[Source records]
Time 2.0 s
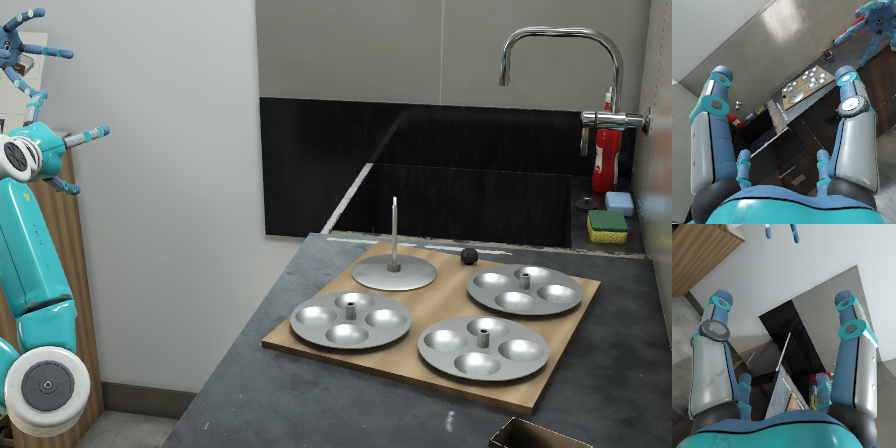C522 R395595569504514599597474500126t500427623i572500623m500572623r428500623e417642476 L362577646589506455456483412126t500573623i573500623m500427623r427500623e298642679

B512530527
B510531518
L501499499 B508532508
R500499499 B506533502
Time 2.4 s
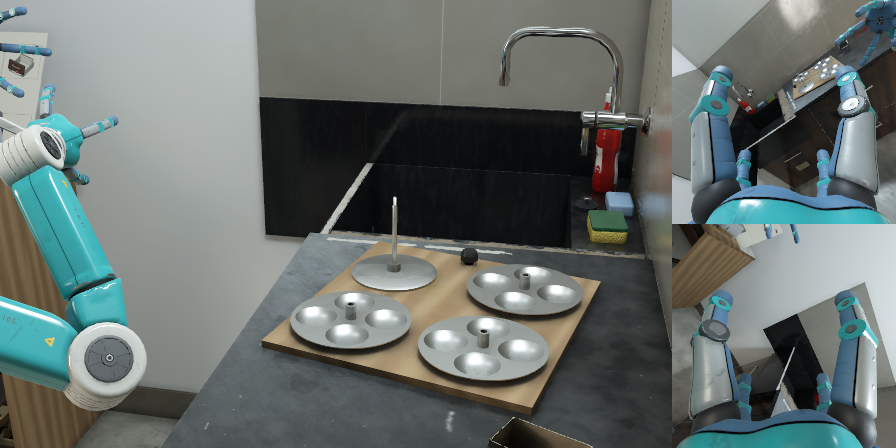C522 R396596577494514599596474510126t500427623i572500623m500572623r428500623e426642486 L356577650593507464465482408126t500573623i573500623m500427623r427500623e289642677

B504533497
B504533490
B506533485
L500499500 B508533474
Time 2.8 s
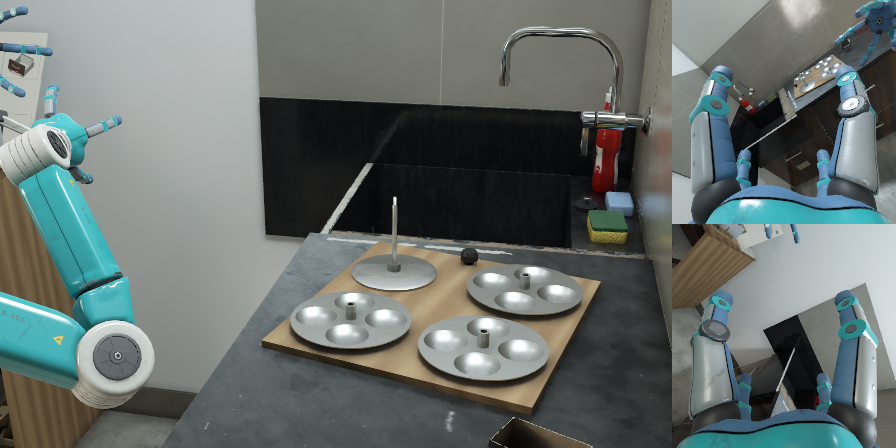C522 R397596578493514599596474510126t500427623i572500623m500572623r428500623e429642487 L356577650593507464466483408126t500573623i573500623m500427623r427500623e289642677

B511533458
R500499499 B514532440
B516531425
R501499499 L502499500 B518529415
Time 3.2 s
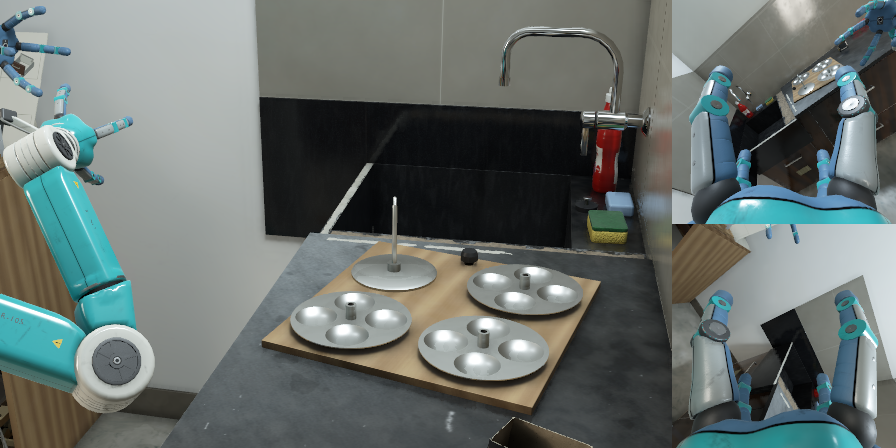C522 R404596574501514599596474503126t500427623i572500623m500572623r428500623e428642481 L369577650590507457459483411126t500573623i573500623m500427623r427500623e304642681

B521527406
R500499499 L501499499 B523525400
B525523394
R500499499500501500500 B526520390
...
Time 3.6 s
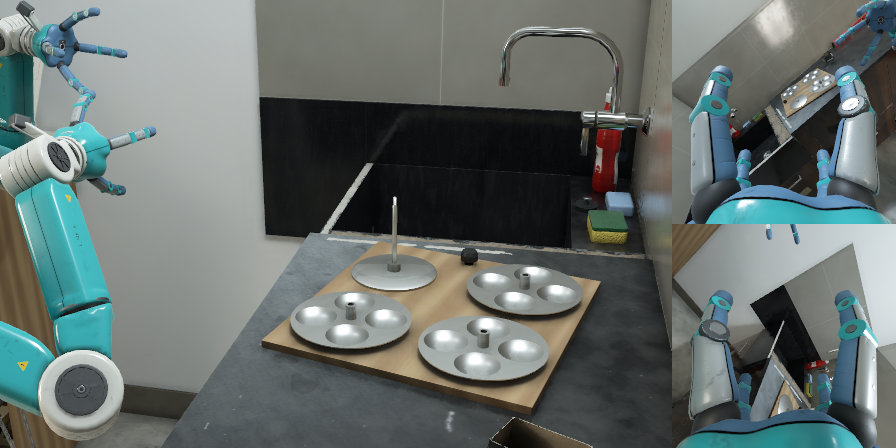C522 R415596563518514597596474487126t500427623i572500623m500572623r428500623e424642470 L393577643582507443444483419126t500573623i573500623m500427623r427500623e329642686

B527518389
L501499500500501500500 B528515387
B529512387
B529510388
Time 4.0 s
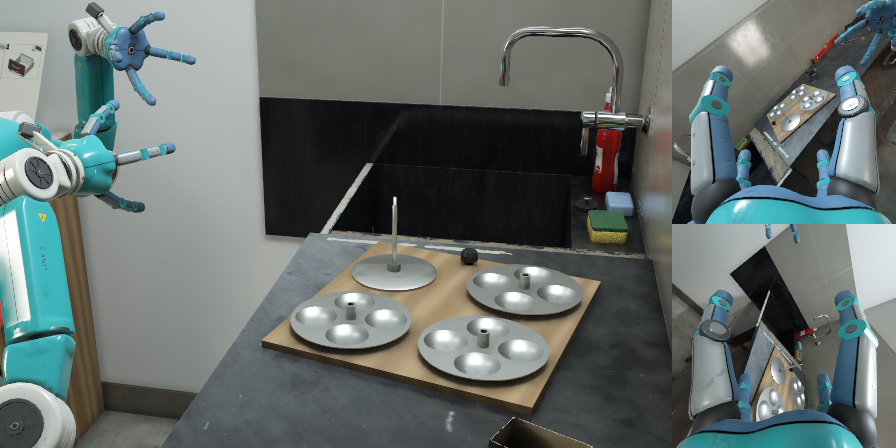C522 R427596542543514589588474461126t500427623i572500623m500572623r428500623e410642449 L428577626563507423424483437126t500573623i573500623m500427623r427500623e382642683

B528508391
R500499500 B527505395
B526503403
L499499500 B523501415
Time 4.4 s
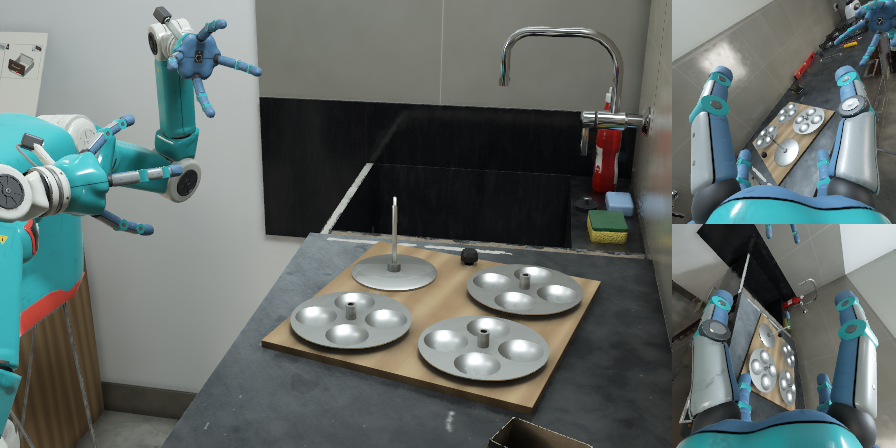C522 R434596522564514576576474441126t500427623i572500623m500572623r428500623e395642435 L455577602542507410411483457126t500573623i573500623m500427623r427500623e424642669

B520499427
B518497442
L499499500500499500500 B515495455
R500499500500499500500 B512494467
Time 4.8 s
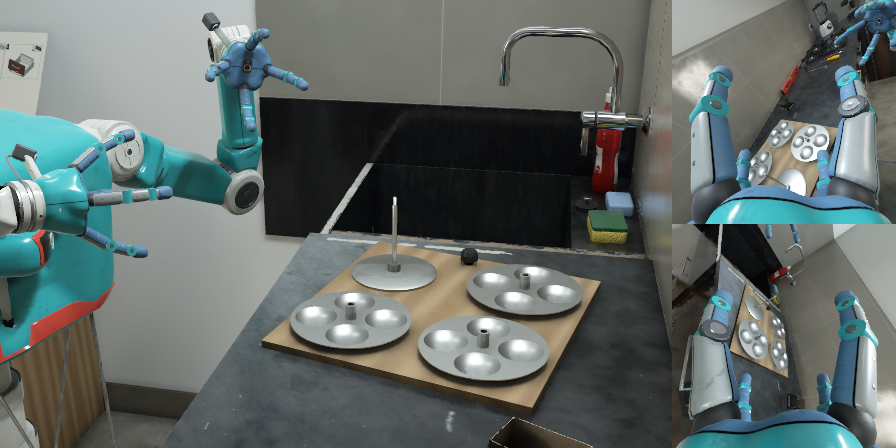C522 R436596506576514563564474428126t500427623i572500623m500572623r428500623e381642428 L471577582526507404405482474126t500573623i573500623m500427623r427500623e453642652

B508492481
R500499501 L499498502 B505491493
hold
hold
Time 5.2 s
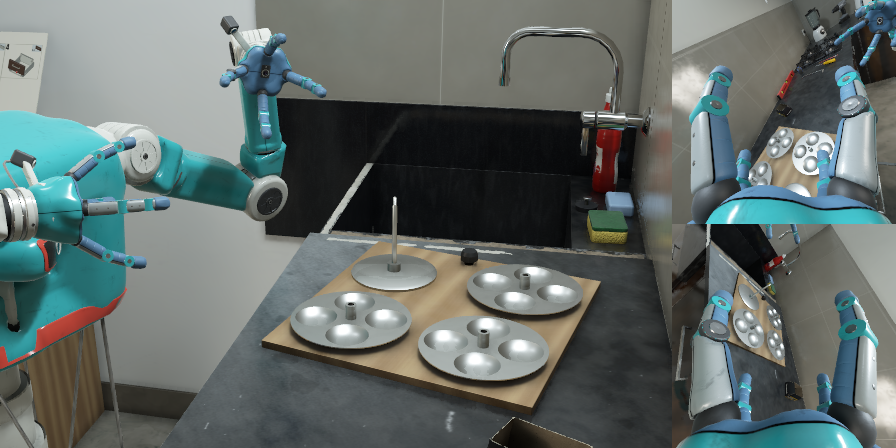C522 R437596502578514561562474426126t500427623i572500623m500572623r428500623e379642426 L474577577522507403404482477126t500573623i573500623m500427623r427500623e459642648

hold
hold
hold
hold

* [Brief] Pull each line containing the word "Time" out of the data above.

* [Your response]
Time 2.0 s
Time 2.4 s
Time 2.8 s
Time 3.2 s
Time 3.6 s
Time 4.0 s
Time 4.4 s
Time 4.8 s
Time 5.2 s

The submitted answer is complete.